My point is what the bishop said about the 'no go areas' is wrong. I am a Christian, I work in 'one' of them. My wife working in Alum Rock yesterday, she is a Christian. They are not 'no go areas.' I would not be concerned about it being known I was a Christian there, I would be more worried late at night about being robbed.

If the bishop was going to raise an issue about Christian - Muslim relations in the media, he should of raised the issue of Muslims converting to Christianity - for the reasons I outlined above.

On this blog I know people read lots of books - I have recommended this before and encourage it again - Muslim Britain - Communities under pressure edited by Tahir Abbas - on Zed Books.

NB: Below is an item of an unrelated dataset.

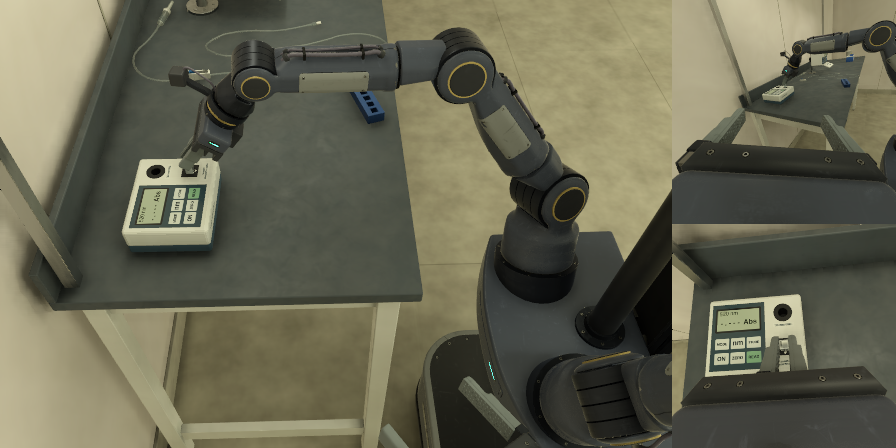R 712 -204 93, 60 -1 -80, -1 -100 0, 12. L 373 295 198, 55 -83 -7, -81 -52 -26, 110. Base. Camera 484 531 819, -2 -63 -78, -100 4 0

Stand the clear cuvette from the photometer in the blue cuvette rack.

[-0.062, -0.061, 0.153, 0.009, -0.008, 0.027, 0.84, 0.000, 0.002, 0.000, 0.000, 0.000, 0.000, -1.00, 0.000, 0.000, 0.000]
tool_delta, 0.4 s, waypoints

June 4, 2008 | Unregistered CommenterColin

For whatever it's worth, I am not much for comparing/constrasting two good men like Clark and Riddlebarger. I am just trying to make some points about traditions and why certain traditions do what they do, emphasize what they emphasize, etc.
June 5, 2008 | Unregistered CommenterZrim
Lloyd - What church in Phoenix? Thanx!
June 5, 2008 | Unregistered CommenterPB
Llyod said, "I don't worry about the techniques that I use. I just give the law and the Gospel to everyone that I can."

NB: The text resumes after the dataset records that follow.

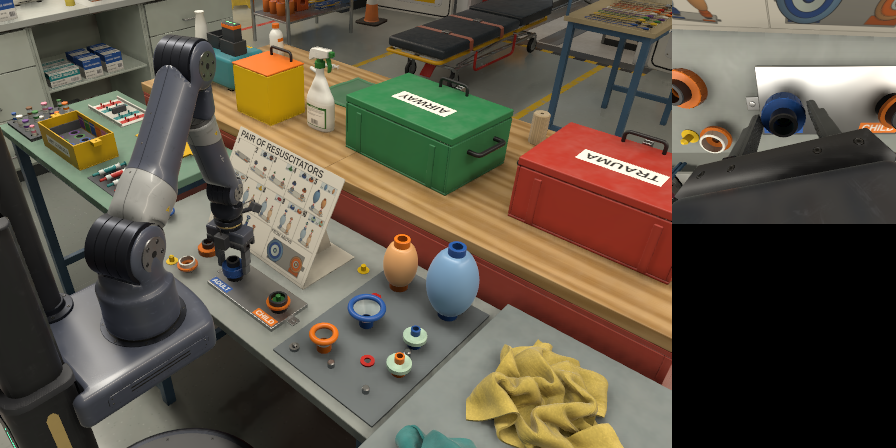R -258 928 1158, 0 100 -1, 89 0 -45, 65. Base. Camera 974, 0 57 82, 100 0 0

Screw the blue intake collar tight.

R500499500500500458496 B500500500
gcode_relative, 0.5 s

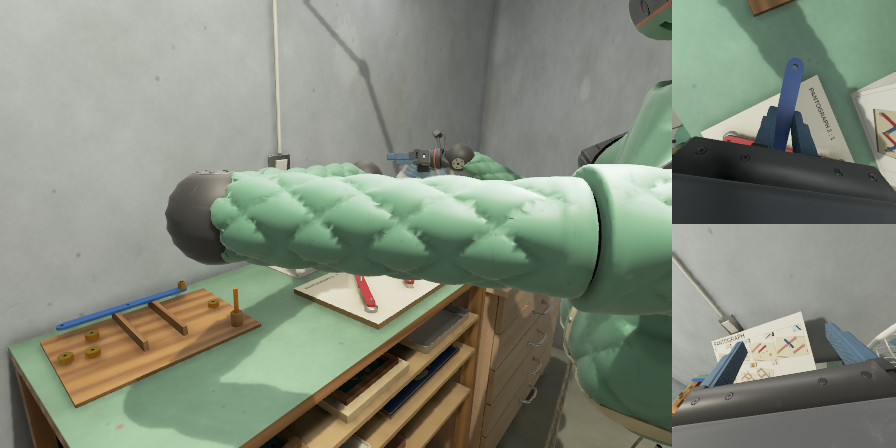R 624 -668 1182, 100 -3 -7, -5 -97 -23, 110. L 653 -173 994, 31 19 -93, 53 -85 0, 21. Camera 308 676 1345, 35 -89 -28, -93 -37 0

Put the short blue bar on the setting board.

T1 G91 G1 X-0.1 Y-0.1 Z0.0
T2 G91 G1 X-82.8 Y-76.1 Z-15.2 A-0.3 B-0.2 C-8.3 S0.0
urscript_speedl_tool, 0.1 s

This is part of what I mean. If we take our arguments about form and content (i.e. law and gospel) seriously, shouldn't we worry about the techniques we use? Or do we talk about "form" with our fingers crossed?
June 5, 2008 | Unregistered CommenterZrim
"This is part of what I mean. If we take our arguments about form and content (i.e. law and gospel) seriously, shouldn't we worry about the techniques we use? Or do we talk about "form" with our fingers crossed?"

The evangelicals I talked to are all wrapped up in the idea of charity or good works before presenting the Gospel. My one friend told me about a one group who went to New Orleans to evangelize post Katrina and were rejected. Another group went just to do charity, and suddenly the unbelievers wanted to know why they were here. Something tells me the latter group didn't proceed to use the "Law/Gospel" paradigm in response. This same guy also recently bought the movie "God, Save Us from your followers" or something like that.

In reality, unbelievers will find any excuse not to believe aside from the Spirit causing them to believe, whether you give them money or lead an ostensibly unhypocritical life or not. I'm thinking that just sticking to the plain, unvarnished gospel is the way to go, along with answering any cultural presuppositions.
June 5, 2008 | Unregistered Commenterwalt

Good point about finding excuses not to embrace the gospel. In the end no excuse will suffice. I just don't think that is itself an excuse to lower the bar on our part. Then again, I get accused of having too high of standards.

Sticking to the unfettered gospel is easier said than done. May who agree to that also seem to think we should do or say something about abortion or some other such immediate cultural concern. More crossed fingers.